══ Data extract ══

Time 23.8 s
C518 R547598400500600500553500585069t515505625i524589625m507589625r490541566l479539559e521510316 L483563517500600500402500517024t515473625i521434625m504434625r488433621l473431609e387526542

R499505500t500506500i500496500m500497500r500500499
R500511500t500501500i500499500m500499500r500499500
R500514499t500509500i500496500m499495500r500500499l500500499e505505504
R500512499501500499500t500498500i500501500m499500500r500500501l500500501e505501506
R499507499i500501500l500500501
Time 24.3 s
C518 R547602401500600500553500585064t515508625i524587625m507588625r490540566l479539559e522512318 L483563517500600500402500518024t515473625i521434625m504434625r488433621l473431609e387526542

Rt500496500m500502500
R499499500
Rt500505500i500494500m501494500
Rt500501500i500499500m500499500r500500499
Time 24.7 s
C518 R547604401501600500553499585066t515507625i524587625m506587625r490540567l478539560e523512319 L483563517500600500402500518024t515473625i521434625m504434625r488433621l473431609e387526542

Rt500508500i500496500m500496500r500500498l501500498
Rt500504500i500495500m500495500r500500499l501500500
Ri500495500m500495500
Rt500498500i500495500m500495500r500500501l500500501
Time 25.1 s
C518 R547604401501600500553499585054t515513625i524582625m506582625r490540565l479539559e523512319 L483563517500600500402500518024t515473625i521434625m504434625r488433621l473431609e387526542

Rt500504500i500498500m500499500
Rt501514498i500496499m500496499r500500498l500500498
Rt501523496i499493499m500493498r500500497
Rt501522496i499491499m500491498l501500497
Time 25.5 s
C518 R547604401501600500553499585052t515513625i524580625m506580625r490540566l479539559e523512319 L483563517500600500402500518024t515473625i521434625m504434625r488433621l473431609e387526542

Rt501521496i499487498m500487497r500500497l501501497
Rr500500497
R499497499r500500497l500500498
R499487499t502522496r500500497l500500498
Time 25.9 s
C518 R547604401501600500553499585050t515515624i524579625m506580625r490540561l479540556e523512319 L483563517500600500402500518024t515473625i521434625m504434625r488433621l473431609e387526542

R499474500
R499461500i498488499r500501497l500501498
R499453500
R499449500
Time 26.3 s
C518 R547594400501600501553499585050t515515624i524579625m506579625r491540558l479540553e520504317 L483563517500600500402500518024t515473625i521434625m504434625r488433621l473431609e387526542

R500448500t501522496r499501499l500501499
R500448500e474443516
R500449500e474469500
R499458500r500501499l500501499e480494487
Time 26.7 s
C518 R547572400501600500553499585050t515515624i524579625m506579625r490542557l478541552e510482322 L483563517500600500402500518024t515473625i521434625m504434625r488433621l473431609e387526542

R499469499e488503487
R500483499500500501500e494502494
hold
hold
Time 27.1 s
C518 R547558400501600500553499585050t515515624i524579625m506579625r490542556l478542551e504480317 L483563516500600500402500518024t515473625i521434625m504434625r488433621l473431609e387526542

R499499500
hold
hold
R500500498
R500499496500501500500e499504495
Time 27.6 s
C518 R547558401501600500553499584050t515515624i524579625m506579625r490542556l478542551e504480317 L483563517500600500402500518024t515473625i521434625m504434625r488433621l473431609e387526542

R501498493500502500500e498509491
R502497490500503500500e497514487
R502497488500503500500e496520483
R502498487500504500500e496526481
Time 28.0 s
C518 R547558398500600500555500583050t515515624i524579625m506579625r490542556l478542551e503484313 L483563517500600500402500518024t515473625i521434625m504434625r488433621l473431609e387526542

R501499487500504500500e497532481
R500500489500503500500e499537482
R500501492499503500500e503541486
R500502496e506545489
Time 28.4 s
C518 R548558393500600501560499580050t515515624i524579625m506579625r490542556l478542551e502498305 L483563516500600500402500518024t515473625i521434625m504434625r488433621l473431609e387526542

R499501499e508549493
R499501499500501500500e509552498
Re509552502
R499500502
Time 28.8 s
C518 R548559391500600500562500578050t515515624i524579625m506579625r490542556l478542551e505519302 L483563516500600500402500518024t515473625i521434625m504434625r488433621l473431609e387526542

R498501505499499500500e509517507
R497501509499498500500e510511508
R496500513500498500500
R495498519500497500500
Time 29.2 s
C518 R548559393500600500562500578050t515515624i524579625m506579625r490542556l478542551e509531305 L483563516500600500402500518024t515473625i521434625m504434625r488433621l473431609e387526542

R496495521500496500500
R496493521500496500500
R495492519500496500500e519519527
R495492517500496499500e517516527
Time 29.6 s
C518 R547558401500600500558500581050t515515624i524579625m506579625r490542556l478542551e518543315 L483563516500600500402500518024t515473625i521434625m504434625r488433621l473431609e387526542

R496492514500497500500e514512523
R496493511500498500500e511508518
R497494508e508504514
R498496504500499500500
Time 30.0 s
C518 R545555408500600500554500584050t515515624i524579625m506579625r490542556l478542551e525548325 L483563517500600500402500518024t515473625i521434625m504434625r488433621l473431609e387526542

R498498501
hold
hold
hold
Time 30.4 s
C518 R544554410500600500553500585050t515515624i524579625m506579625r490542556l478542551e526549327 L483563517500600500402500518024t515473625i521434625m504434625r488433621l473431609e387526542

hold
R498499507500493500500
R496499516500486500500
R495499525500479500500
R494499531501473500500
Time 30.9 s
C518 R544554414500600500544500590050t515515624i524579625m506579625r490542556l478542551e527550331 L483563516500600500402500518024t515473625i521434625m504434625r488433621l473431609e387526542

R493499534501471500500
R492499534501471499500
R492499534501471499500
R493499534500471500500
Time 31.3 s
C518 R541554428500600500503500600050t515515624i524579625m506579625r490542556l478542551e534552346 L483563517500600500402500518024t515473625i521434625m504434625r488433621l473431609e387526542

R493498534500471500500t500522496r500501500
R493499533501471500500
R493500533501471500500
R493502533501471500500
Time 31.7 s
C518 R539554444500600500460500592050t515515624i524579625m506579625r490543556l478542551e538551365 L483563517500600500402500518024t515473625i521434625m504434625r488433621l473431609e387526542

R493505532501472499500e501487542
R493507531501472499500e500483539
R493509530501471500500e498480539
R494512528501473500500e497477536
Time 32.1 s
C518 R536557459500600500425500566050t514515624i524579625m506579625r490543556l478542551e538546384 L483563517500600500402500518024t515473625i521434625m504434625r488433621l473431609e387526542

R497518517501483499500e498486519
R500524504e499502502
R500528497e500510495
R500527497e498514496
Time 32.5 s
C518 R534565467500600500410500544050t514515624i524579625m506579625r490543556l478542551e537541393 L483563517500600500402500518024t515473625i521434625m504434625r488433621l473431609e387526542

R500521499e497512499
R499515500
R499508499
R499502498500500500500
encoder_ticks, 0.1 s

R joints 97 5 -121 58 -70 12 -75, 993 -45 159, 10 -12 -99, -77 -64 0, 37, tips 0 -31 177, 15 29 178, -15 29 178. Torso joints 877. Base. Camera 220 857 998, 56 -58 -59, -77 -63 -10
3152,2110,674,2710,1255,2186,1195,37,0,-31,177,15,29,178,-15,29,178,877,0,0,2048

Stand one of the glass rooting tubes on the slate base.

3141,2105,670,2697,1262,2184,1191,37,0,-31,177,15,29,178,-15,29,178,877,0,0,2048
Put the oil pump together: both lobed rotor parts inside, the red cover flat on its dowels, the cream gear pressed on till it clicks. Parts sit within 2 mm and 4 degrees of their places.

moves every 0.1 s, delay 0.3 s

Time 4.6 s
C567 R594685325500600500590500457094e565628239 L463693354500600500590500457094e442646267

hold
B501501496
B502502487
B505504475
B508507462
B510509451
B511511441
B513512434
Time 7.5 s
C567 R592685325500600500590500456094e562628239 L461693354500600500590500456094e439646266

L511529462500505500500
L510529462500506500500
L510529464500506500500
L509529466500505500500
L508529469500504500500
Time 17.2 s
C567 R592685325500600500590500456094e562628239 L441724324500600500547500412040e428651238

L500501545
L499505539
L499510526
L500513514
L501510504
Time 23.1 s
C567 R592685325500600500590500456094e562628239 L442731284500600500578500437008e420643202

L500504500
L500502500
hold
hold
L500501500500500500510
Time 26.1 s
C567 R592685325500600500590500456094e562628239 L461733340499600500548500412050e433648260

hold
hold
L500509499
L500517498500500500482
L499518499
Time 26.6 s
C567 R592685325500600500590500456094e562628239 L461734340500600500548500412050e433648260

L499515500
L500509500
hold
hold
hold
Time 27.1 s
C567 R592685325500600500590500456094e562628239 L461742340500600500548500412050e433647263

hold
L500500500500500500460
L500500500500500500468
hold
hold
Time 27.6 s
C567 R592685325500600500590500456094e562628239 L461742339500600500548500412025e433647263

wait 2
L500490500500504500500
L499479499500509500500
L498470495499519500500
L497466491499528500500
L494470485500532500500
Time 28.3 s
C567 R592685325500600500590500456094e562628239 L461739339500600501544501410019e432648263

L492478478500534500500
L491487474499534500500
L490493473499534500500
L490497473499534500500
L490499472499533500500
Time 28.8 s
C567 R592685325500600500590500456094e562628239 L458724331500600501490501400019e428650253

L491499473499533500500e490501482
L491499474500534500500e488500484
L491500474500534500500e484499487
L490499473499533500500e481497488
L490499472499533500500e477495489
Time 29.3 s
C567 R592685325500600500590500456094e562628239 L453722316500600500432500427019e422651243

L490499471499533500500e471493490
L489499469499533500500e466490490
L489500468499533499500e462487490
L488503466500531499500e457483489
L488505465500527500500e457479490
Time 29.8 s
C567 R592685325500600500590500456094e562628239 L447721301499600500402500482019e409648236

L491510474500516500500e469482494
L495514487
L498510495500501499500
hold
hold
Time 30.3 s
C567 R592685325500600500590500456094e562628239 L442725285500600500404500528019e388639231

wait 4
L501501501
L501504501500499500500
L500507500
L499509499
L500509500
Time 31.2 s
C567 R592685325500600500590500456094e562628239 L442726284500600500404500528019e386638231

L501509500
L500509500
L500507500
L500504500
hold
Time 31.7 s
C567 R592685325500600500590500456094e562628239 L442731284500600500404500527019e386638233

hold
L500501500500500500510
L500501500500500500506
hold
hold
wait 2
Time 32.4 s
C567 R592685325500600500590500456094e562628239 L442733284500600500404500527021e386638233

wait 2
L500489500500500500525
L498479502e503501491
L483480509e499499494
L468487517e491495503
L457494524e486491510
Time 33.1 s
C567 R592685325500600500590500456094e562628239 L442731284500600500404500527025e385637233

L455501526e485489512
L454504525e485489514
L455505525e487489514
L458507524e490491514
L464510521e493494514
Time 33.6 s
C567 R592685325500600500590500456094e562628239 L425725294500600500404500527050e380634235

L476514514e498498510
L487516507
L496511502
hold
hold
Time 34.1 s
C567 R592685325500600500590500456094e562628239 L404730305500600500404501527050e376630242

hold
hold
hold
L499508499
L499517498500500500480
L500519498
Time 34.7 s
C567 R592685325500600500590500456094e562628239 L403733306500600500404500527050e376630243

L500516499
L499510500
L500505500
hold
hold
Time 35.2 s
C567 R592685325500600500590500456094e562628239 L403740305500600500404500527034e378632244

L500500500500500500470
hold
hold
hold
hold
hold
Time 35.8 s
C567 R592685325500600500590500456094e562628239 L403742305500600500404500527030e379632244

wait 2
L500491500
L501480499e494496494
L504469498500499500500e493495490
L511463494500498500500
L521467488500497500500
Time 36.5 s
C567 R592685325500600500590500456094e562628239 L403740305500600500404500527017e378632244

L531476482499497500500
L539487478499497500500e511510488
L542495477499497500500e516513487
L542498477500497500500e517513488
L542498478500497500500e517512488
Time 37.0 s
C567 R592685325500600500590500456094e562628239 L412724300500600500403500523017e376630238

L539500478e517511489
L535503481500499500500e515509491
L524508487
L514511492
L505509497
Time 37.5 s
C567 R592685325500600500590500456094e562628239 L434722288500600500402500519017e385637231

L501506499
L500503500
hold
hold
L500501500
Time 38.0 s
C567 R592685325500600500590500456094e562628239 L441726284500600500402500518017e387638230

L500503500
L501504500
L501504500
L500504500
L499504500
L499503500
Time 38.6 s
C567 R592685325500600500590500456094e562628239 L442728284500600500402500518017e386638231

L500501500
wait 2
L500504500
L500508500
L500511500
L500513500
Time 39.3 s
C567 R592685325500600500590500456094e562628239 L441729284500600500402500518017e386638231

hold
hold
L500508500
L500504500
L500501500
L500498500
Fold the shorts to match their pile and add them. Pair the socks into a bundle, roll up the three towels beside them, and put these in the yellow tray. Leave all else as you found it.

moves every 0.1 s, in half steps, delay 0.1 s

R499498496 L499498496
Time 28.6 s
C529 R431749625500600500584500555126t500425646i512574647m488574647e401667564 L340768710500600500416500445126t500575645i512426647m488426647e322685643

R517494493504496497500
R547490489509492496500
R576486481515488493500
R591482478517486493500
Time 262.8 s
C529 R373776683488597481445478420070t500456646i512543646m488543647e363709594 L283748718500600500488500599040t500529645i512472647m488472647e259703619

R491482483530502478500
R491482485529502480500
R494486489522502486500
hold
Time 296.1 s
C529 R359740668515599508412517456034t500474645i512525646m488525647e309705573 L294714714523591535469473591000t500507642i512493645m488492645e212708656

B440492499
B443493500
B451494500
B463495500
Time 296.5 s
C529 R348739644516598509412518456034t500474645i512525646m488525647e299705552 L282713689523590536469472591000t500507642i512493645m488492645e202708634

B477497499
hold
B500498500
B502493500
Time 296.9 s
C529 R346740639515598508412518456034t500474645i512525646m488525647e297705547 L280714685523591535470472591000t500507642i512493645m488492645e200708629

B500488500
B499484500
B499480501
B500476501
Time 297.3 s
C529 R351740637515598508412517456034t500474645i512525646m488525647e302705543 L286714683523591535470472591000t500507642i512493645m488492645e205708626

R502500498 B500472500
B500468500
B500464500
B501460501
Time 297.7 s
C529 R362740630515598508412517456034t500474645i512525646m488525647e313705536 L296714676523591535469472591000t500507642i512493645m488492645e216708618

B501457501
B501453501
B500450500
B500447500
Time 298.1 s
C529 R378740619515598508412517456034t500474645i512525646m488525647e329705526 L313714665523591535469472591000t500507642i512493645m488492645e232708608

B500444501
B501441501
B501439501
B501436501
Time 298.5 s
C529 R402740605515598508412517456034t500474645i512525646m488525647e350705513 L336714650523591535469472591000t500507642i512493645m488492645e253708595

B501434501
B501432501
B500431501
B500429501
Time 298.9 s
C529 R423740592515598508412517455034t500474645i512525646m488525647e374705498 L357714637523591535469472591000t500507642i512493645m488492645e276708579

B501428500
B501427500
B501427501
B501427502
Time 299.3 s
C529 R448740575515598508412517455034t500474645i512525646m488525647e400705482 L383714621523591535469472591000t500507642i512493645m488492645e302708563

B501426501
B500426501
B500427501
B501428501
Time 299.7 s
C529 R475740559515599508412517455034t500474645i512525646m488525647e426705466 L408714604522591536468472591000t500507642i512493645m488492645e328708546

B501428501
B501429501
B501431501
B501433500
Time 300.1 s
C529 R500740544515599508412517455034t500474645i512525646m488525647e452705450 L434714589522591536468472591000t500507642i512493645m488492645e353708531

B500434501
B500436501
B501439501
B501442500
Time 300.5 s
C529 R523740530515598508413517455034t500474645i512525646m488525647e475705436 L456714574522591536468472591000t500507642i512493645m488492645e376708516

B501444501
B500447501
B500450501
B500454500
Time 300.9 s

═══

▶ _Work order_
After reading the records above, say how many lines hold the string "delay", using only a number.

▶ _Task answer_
2